The latter is used as a tool to serve human ends. Nature has no other
business in the novel except to ‘conspire’ to enable the individuals realised
their desires or dreams. Coelho’s novel exposed to the danger in defining the
whole universe in terms of humankind. This perspective has enthroned the
individual self that is freed from the community in the sovereign epicenter of
the universe by dethroning the Natural/ Divine. Here community is not just
community of humans but a community in which not only humans but also
all animate and inanimate objects – all creatures, all the mountains, rivers
and the flora and fauna, and also the mythical figures and the umpteen
varieties of memories and instincts converge and co-exist. Bringing out the
human from all this cosmic community and projecting man’s self and reason
as the grand narrative is the act of Modernity. This has been eulogized as
humanism. This phenomenal movement of man from nature to ‘human’ has
been celebrated by the novel.
A former president of USA was caught reading the novel. Hollywood actress
Julia Roberts extolled the novel. Paulo Coelho wrote about these in the
foreword and he knows that the alchemy of the book selling. The Alchemist
has become a textbook in several business schools in Europe and USA.

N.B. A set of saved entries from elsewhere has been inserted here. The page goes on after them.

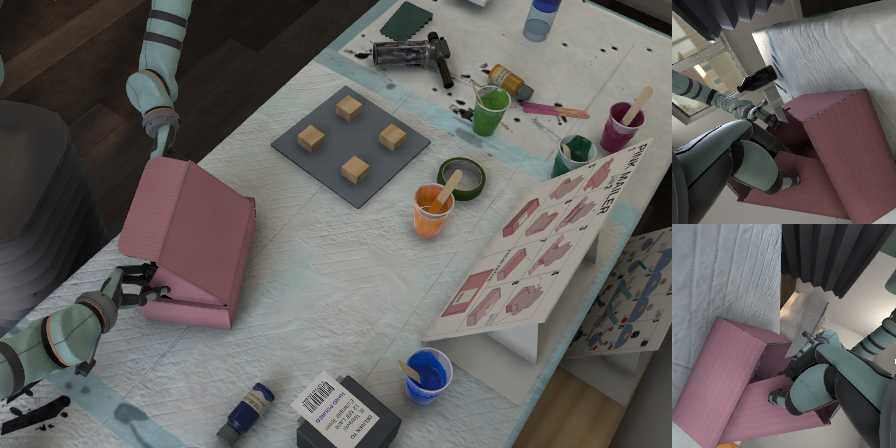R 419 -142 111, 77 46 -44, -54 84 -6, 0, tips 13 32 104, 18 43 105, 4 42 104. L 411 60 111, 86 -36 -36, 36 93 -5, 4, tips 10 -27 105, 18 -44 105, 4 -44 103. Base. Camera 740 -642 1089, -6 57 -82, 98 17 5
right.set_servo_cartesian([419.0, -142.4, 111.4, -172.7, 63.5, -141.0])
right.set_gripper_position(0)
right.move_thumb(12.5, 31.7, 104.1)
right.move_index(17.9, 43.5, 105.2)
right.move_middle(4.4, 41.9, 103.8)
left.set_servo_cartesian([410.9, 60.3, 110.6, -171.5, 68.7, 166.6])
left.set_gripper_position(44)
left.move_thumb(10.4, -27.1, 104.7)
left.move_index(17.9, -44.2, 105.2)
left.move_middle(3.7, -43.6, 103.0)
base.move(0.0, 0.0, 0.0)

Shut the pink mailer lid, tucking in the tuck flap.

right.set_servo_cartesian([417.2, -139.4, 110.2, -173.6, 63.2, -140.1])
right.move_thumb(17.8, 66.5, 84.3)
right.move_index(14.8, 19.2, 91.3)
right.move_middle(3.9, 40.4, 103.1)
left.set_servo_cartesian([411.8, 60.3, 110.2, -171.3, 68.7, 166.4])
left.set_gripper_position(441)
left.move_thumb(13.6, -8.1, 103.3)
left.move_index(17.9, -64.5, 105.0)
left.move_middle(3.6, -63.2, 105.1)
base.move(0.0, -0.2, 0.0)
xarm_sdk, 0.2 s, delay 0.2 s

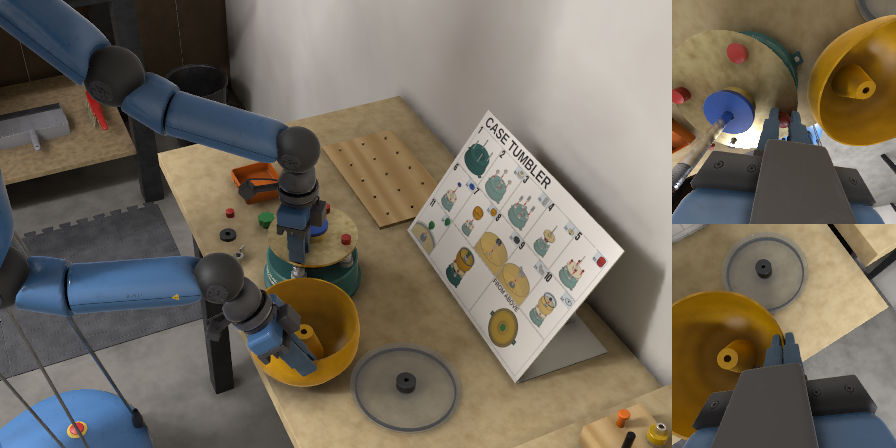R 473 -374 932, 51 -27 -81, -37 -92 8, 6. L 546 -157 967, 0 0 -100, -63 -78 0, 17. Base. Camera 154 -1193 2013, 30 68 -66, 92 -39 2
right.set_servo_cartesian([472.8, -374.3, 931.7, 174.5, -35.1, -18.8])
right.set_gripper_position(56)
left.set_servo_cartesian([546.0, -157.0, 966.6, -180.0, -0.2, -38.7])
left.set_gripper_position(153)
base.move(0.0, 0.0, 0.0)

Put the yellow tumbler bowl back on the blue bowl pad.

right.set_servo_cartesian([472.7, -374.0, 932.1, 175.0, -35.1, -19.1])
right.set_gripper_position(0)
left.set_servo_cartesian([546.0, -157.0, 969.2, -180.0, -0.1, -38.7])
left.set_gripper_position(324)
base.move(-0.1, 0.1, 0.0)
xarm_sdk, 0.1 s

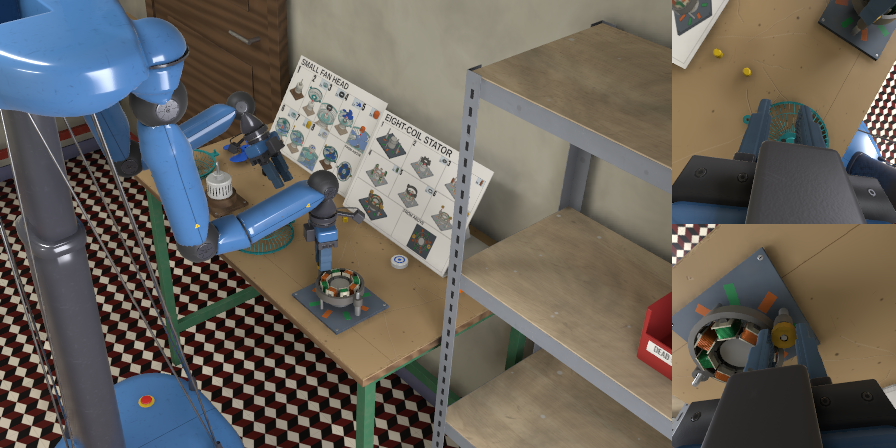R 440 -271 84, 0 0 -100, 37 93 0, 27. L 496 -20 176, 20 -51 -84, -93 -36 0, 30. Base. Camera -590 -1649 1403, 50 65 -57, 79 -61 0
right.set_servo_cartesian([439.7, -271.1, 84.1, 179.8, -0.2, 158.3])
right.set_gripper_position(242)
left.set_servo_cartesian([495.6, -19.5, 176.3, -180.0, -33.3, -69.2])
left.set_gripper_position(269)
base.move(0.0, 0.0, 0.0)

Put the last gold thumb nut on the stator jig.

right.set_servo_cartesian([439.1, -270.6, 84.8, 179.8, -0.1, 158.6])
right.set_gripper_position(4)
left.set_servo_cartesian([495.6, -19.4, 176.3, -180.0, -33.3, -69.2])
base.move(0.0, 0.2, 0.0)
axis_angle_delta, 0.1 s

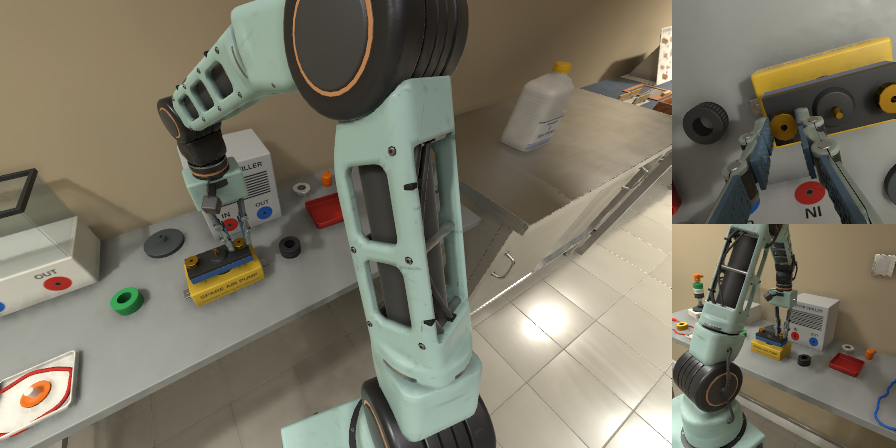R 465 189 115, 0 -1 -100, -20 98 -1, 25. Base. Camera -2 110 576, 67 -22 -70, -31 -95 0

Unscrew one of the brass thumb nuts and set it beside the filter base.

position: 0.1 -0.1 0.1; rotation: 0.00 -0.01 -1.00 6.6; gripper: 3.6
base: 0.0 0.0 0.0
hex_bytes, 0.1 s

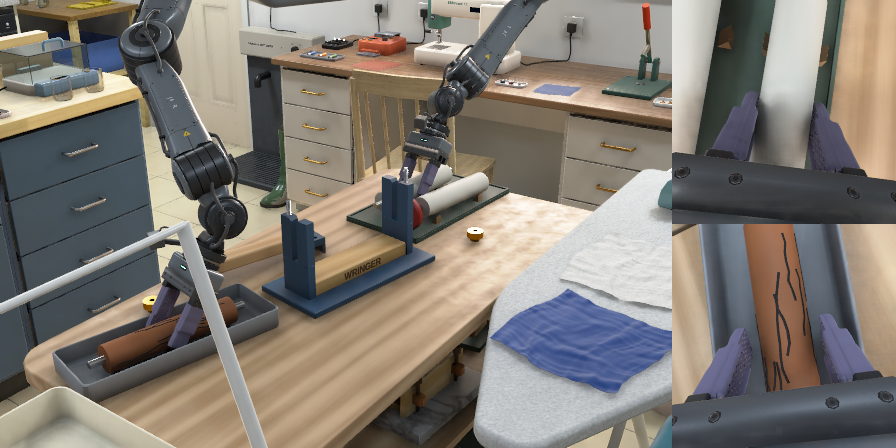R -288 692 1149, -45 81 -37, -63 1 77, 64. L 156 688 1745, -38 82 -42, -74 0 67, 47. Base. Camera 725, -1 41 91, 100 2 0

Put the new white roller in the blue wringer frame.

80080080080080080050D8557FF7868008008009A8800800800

Dreams are divine language, longing for money is fine, pursuit of money
could be one’s legitimate life goal, and capitalism is quite natural: chief
messages of the novel. Coelho is the real alchemist who could convert words
into money. He is the invariable special invitee to all the Davos summits of
World Economic Forum, the foremost organisation of the world capitalism. It
felicitated him with its prestigious Crystal Award in 1999.